Si vous exploitez un parc de PSM et que vous vous demandez ce que la révision implique pour vos prochaines échéances de contrôle, nos équipes peuvent examiner votre situation.
→ Découvrir la gamme de PSM n-Safe | Contrôle annuel de PSM | Bien choisir son PSM | Hotte à flux laminaire ou PSM ?
FAQ — NF EN 12469 (2025)
La NF EN 12469 de juillet 2000 est-elle encore applicable ?
Non. Les États membres du CEN devaient donner à la nouvelle série le statut de norme nationale au plus tard en mai 2026 et retirer à cette date toute norme nationale en contradiction. La nouvelle série constitue désormais le référentiel. Son remplacement de l’ancienne norme reste toutefois partiel tant que les parties 3 et 4, consacrées aux PSM de type III et de type I, n’ont pas été publiées.
Mon PSM acheté avant 2025 est-il devenu non conforme ?
Non. Un PSM conçu et qualifié selon la version de 2000 ne devient pas non conforme du fait de la révision. Ce qui évolue, ce sont les méthodes d’essai employées lors des contrôles à venir et le référentiel cité dans les rapports. Le point qui mérite un examen est l’implantation, puisque des distances sont désormais chiffrées.
Que faut-il vérifier dans le rapport de contrôle annuel ?
Quatre éléments : le référentiel cité, qui doit être la nouvelle série et non la version de 2000 ; la méthode retenue pour le flux entrant, qui doit figurer explicitement puisque trois sont admises ; le respect du critère de ±20 % sur les lectures individuelles du flux descendant ; et la comparaison des résultats aux valeurs de référence, avec un rapport sur les écarts.
Faut-il refaire la qualification de tous les PSM du parc ?
Une requalification systématique et immédiate n’est pas exigée par la révision elle-même. La bascule se fait à la prochaine échéance périodique, ou lors d’un événement qui impose de toute façon un essai de mise en service : déplacement de l’appareil, modification des conditions de la salle, ou intervention d’entretien affectant son fonctionnement.

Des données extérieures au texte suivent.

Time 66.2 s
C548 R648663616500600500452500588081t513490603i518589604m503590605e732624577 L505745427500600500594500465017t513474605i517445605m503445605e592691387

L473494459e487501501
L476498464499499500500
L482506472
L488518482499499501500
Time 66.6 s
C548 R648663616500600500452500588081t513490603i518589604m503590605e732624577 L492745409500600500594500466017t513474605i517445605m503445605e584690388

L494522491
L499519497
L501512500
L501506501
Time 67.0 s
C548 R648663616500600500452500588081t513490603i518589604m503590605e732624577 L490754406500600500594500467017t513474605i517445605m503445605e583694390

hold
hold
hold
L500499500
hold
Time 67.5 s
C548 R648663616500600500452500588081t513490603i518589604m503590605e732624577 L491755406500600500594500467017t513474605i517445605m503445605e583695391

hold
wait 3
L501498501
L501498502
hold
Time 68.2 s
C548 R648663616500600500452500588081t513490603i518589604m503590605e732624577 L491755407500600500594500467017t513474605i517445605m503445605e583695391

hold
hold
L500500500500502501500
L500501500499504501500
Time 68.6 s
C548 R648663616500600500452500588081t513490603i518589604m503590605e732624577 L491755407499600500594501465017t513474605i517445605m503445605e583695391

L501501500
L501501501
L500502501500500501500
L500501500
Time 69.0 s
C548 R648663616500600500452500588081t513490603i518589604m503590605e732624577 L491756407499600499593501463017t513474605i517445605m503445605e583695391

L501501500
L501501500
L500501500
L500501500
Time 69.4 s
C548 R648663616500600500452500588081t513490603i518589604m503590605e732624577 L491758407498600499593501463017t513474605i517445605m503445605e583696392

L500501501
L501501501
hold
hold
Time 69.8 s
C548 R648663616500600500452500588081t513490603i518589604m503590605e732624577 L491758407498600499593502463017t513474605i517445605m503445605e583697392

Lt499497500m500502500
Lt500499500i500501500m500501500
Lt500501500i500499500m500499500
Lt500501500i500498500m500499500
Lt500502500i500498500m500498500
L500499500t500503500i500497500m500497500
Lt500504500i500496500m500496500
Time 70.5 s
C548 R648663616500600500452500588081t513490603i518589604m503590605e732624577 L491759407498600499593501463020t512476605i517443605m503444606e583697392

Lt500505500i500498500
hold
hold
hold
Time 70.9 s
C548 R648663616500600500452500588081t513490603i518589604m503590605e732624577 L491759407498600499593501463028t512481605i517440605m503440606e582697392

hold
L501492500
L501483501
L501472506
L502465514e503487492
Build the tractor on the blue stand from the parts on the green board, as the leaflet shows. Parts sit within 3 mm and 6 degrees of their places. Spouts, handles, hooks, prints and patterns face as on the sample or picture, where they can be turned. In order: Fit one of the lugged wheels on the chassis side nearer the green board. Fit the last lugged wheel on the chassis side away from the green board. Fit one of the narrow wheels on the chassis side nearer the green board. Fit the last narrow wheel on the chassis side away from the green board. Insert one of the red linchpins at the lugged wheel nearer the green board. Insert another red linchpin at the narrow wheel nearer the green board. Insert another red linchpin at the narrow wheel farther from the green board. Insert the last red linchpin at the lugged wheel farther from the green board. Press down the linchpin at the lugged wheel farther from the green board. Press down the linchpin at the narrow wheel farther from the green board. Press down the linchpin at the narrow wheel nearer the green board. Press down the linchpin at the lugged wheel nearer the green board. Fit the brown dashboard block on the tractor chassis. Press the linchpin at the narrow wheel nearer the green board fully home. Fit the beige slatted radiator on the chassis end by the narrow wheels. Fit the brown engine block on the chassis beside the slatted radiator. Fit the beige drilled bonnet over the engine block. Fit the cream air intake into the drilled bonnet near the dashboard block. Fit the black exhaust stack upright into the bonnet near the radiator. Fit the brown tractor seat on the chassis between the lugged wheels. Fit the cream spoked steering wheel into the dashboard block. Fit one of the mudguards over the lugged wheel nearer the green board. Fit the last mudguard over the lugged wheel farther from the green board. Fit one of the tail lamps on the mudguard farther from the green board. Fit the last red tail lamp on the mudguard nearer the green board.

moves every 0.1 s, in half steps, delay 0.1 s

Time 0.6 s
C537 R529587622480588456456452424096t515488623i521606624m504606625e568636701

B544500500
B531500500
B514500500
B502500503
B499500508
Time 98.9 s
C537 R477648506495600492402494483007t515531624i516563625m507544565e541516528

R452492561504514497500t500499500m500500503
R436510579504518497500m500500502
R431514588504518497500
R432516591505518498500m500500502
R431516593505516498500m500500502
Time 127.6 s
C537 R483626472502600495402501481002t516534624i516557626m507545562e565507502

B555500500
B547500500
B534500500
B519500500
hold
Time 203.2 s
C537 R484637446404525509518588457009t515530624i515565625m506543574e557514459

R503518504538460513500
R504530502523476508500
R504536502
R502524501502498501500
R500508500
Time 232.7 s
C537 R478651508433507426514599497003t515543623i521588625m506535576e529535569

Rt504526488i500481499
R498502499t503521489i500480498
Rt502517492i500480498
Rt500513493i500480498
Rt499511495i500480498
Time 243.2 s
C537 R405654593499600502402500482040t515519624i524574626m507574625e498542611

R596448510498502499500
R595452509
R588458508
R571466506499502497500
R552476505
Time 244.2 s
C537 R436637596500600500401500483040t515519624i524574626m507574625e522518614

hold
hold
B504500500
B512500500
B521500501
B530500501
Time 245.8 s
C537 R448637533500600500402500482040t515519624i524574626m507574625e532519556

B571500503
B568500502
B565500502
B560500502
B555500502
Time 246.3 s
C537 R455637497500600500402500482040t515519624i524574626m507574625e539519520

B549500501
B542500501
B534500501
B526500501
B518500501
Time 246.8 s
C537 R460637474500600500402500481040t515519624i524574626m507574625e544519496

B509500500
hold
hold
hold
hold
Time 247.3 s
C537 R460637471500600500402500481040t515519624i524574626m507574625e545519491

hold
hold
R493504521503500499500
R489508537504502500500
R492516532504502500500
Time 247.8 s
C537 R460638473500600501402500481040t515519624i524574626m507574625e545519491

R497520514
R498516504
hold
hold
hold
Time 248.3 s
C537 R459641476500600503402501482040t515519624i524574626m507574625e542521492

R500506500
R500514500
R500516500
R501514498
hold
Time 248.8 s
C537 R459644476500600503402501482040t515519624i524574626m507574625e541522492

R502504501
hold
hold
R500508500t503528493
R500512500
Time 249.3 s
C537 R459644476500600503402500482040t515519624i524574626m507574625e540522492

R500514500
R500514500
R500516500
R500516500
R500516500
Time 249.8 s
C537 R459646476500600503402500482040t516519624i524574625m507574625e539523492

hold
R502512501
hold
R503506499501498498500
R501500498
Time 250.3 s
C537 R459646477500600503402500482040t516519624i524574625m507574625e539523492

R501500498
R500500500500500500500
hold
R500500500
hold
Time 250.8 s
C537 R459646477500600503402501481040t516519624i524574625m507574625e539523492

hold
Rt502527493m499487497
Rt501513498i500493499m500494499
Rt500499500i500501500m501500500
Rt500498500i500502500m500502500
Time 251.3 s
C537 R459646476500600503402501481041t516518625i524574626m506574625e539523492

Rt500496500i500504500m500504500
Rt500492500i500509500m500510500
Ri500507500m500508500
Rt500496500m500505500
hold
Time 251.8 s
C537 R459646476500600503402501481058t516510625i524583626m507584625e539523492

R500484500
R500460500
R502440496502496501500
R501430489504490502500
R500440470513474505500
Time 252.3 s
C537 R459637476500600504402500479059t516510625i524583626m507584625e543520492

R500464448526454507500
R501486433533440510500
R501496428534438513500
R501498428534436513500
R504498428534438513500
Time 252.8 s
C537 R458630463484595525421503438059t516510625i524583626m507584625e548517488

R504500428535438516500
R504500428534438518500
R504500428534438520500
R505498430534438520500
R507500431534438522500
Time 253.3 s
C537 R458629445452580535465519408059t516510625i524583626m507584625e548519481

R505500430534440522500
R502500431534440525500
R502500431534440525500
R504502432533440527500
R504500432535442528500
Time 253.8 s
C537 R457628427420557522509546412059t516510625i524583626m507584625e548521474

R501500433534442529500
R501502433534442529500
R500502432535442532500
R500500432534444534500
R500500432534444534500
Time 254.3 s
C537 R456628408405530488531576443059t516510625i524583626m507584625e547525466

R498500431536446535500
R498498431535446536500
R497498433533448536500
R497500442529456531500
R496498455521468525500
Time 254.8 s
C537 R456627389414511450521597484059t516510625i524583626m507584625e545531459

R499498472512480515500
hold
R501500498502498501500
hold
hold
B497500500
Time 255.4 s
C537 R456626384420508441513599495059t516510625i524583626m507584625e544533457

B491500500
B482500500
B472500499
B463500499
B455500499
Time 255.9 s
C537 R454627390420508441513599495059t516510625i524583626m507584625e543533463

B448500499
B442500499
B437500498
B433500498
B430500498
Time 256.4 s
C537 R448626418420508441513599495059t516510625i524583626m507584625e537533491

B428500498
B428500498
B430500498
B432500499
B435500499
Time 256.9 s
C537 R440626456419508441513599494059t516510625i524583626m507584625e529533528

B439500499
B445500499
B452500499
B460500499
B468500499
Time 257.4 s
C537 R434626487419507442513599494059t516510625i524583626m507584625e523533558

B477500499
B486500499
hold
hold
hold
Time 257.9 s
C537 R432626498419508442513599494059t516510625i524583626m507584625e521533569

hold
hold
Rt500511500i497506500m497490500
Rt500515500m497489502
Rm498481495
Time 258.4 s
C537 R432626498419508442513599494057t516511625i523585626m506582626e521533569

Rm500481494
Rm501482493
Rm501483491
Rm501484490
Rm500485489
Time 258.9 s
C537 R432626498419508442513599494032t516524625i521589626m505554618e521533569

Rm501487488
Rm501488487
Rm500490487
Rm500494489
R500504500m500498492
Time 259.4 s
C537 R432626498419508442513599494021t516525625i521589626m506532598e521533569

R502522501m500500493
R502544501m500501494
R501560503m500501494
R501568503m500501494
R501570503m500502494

Deux personnes peuvent-elles travailler en même temps sur un PSM ?
Les performances d’un PSM sont vérifiées par le fabricant pour un seul opérateur à la fois. Si plusieurs personnes doivent travailler simultanément sur un même poste, la norme demande une appréciation exhaustive du risque afin de confirmer que les performances de protection restent acceptables.
Faut-il respecter impérativement les distances d’implantation ?
Ce sont des recommandations, et non des exigences. La norme admet explicitement d’autres solutions, à condition qu’elles soient vérifiées au moyen des méthodes d’essai qu’elle décrit. Un laboratoire dont l’implantation ne respecte pas ces cotes doit donc démontrer par la mesure que les performances de protection sont tenues.
Quelles parties de la norme sont publiées ?
Les parties 1 (types et exigences fondamentales), 2 (PSM de type II) et 5 (installation, mise en service et essais de routine) sont publiées depuis novembre 2025. Les parties 3 (PSM de type III) et 4 (PSM de type I) sont en cours d’élaboration.